Botianor Ngleshie Amanfrom: Over 200 Names Vanish from Register
In the Greater Accra Region, delegates in the Botianor Ngleshie Amanfrom Constituency discovered that approximately 205 names had been mysteriously deleted from the voters’ register a move widely condemned as a deliberate attempt to manipulate the outcome. Aggrieved delegates have accused constituency and regional executives of maliciously removing perceived rivals, leading to an interlocutory injunction that halted the election. The deletion was reportedly carried out without prior polling station elections, raising suspicions of a coordinated effort to rig the process.
Trobu: Two Ballot Papers Disappear, MP Demands IGP Interventioz
At the Trobu Constituency, angry voters expressed their fury after two ballot papers containing the chairman and secretary positions mysteriously vanished. The incident prompted Constituency MP Gloria Owusu to call for an immediate investigation by the Inspector General of Police, further underscoring the widespread lack of trust in the electoral process.
Reports from the Volta Region indicate that similar chaotic scenes unfolded across the area, confirming that the violence was not confined to the traditional NPP strongholds of Ashanti and Greater Accra. The regional breakdown suggests a party-wide crisis that threatens to spiral out of control.
Beyond the immediate violence, these elections have exposed a fundamental miscalculation by the party’s leadership. The controversial “top-bottom” strategy which involved amending the party’s constitution to elect the flagbearer before lower-tier executives was designed to smooth Dr Bawumia’s path to power. Instead, grassroots delegates appear to have used the constituency polls to punish the establishment.

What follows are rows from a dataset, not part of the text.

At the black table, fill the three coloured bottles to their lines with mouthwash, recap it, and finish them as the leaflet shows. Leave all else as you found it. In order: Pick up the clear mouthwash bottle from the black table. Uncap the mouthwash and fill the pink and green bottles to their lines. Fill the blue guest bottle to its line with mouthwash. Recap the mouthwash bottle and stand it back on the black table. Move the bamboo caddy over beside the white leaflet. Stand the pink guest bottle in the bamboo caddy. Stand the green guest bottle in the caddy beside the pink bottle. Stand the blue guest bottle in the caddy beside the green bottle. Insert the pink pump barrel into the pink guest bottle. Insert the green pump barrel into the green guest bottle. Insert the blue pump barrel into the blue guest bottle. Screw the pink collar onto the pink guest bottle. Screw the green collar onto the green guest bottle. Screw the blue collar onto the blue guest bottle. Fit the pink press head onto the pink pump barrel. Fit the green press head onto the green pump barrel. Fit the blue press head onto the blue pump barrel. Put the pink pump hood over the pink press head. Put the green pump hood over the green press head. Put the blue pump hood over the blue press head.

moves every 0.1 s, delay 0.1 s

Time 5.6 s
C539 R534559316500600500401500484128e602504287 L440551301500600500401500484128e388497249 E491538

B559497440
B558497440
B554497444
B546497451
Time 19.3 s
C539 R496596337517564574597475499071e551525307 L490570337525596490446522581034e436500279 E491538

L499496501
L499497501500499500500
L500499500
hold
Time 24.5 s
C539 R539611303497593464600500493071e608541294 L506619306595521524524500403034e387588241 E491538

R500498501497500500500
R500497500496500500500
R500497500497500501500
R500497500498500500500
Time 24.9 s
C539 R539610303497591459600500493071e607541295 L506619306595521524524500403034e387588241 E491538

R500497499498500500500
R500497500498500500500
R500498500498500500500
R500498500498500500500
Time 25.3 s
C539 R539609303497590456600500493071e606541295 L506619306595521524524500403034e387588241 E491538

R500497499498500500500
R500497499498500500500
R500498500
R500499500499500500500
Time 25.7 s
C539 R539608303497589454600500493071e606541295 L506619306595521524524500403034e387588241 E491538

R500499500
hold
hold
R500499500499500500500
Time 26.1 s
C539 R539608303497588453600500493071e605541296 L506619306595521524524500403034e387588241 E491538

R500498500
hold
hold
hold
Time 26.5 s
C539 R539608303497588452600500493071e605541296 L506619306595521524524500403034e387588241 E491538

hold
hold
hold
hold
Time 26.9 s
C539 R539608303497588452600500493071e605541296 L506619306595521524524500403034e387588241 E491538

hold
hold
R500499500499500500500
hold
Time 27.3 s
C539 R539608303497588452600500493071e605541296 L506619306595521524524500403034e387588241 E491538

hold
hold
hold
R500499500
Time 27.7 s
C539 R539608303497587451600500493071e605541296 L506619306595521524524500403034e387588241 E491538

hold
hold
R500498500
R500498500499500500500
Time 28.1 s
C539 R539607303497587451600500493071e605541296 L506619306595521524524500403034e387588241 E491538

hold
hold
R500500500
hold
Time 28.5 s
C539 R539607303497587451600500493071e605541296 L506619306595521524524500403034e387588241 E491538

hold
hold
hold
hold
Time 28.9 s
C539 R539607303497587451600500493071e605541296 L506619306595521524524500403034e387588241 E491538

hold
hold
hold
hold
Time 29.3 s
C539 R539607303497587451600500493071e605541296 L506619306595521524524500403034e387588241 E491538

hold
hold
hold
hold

Sources close to the party’s internal machinery reveal that candidates openly aligned with Bawumia suffered significant defeats across multiple constituencies. Political observers argue that this is a direct rejection of the leadership’s heavy-handed approach to internal democracy. “The grassroots feel disenfranchised,” one party insider told this newspaper. “They see the top-bottom strategy as an imposition, not an invitation.”
If these early results are indicative of a broader trend, the NPP leadership may be facing a rebellion from its own base a development that could have serious implications for the party’s electoral fortunes in the upcoming general elections.
NPP General Secretary Justin Frimpong Kodua has issued a statement condemning the violence and promising thorough investigations. He assured party members that severe sanctions would be applied to any executive or member found guilty of undermining internal democracy.
However, scepticism abounds. The party has a history of issuing strong statements without meaningful follow-through, and many are questioning whether the leadership has the will to act against its own loyalists.
The NPP’s constituency elections were meant to demonstrate the party’s readiness for the 2026 national polls. Instead, they have laid bare a party fractured by factionalism, burdened by a discredited electoral strategy, and incapable of policing its own members. As one aggrieved delegate put it: “If we cannot conduct free and fair elections within our own house, how can we be trusted to manage the affairs of the nation?”
With gunshots, slaps, and missing ballots dominating the headlines, the NPP’s “family affair” has become a public relations disaster and a stark warning that Ghana’s ruling party may be sleepwalking into a crisis of its own making.